#DS-CFpyLearning
Author: Alexander Kagoshima
This app demonstrates a very simple API that can be used to create model instances, feed data to them and let these models retrain periodically. Currently, it uses redis to store model instances, model state and data as well - for scalability and distributed processing of data this should be replaced by a distributed data storage.
For all the tests below replace http://<model_domain>
with your Cloud Foundry app domain.
These model creation commands should all fail, because they are missing required information.
curl -i -X POST -H "Content-Type: application/json" -d '{"model_name": "model1", "model_type": "LinearRegression"}' http://<model_domain>/createModel
curl -i -X POST -H "Content-Type: application/json" -d '{"model_type": "LinearRegression"}' http://<model_domain>/createModel
curl -i -X POST -H "Content-Type: application/json" -d '{"model_name": "model1"}' http://<model_domain>/createModel
This should work properly:
curl -i -X POST -H "Content-Type: application/json" -d '{"model_name": "model1", "model_type": "LinearRegression", "retrain_counter": 10}' http://<model_domain>/createModel
This example shows how to send data into the model created before, s.t. the linear regression model becomes y = x. Since we set the retrain_counter to 10 previously, the model will retrain after it received the 10th data instance.
curl -i -X POST -H "Content-Type: application/json" -d '{"model_name": "model1", "input": 1, "label": 1}' http://<model_domain>/ingest
curl -i -X POST -H "Content-Type: application/json" -d '{"model_name": "model1", "input": 2, "label": 2}' http://<model_domain>/ingest
curl -i -X POST -H "Content-Type: application/json" -d '{"model_name": "model1", "input": 3, "label": 3}' http://<model_domain>/ingest
curl -i -X POST -H "Content-Type: application/json" -d '{"model_name": "model1", "input": 4, "label": 4}' http://<model_domain>/ingest
curl -i -X POST -H "Content-Type: application/json" -d '{"model_name": "model1", "input": 5, "label": 5}' http://<model_domain>/ingest
curl -i -X POST -H "Content-Type: application/json" -d '{"model_name": "model1", "input": 6, "label": 6}' http://<model_domain>/ingest
curl -i -X POST -H "Content-Type: application/json" -d '{"model_name": "model1", "input": 7, "label": 7}' http://<model_domain>/ingest
curl -i -X POST -H "Content-Type: application/json" -d '{"model_name": "model1", "input": 8, "label": 8}' http://<model_domain>/ingest
curl -i -X POST -H "Content-Type: application/json" -d '{"model_name": "model1", "input": 9, "label": 9}' http://<model_domain>/ingest
curl -i -X POST -H "Content-Type: application/json" -d '{"model_name": "model1", "input": 10, "label": 10}' http://<model_domain>/ingest
There's a very rudimentary view on the redis set of all models that have been created:
http://<model_domain>/models/
This lets you check out the status of the previously created model as well as its trained parameters:
http://<model_domain>/models/model1
- Instead of sending data in manually, add command to bind a model to a data source sitting on Hadoop
- Do the training within Hadoop as well, e.g. via Spark or HAWQ.

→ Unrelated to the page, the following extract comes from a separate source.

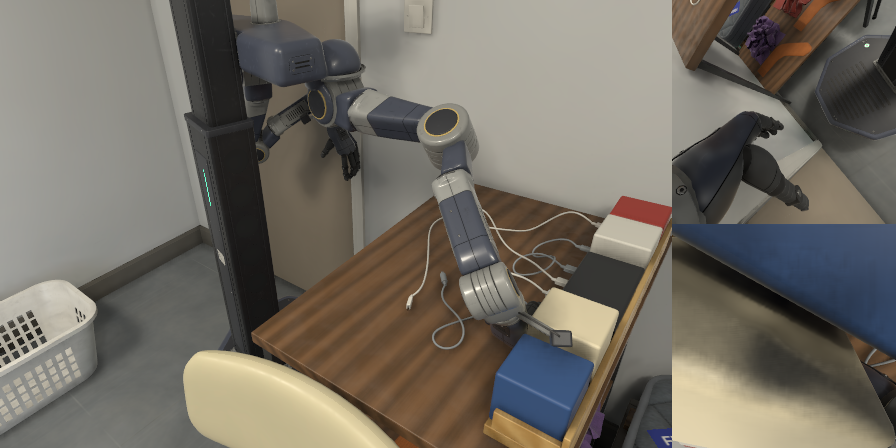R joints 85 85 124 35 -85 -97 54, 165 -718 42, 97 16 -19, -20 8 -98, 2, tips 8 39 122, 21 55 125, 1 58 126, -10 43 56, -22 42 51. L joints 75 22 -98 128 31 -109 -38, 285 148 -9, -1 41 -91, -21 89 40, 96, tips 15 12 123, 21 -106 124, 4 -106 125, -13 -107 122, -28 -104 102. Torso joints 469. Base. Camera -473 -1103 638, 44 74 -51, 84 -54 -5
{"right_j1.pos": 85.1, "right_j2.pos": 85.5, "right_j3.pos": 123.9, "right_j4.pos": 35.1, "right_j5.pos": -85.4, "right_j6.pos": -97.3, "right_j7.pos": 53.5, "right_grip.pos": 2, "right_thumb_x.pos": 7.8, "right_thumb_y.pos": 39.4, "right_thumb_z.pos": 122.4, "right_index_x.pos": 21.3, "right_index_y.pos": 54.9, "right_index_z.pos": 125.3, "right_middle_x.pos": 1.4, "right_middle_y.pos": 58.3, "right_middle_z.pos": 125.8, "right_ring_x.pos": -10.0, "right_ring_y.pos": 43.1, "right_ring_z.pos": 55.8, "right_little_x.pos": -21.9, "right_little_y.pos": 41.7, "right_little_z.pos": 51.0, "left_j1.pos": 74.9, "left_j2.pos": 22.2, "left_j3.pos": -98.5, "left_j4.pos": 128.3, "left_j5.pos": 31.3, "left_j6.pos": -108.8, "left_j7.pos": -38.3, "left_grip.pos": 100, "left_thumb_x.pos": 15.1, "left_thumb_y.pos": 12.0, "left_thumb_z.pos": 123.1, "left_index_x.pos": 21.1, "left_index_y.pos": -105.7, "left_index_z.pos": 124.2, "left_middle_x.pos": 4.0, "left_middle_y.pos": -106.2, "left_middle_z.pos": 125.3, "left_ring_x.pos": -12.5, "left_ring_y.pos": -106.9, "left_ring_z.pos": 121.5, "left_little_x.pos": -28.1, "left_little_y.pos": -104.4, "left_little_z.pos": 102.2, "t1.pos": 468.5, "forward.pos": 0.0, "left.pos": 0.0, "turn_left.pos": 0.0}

- The only model available right now is linear regression. It should be possible to use the model_type parameter to switch between different types of models. The models should be implemented in a way s.t. they are easily extendable
- It should also be easy to write your custom model trainers and scorers. Maybe turn this app into a buildpack: just define a model training and a model scoring function and push it together with this app which will then make use of the custom training and scoring functions.
- Scoring functionality: send new data without a label in and get a json as return with the prediction value generated with a previously trained model. Maybe in a separate app? Or should learning and scoring be in the same app?
- Visualization layer that shows model statistics and evaluation results.
This application is released under the Modified BSD license. Please see the LICENSE.txt file for details.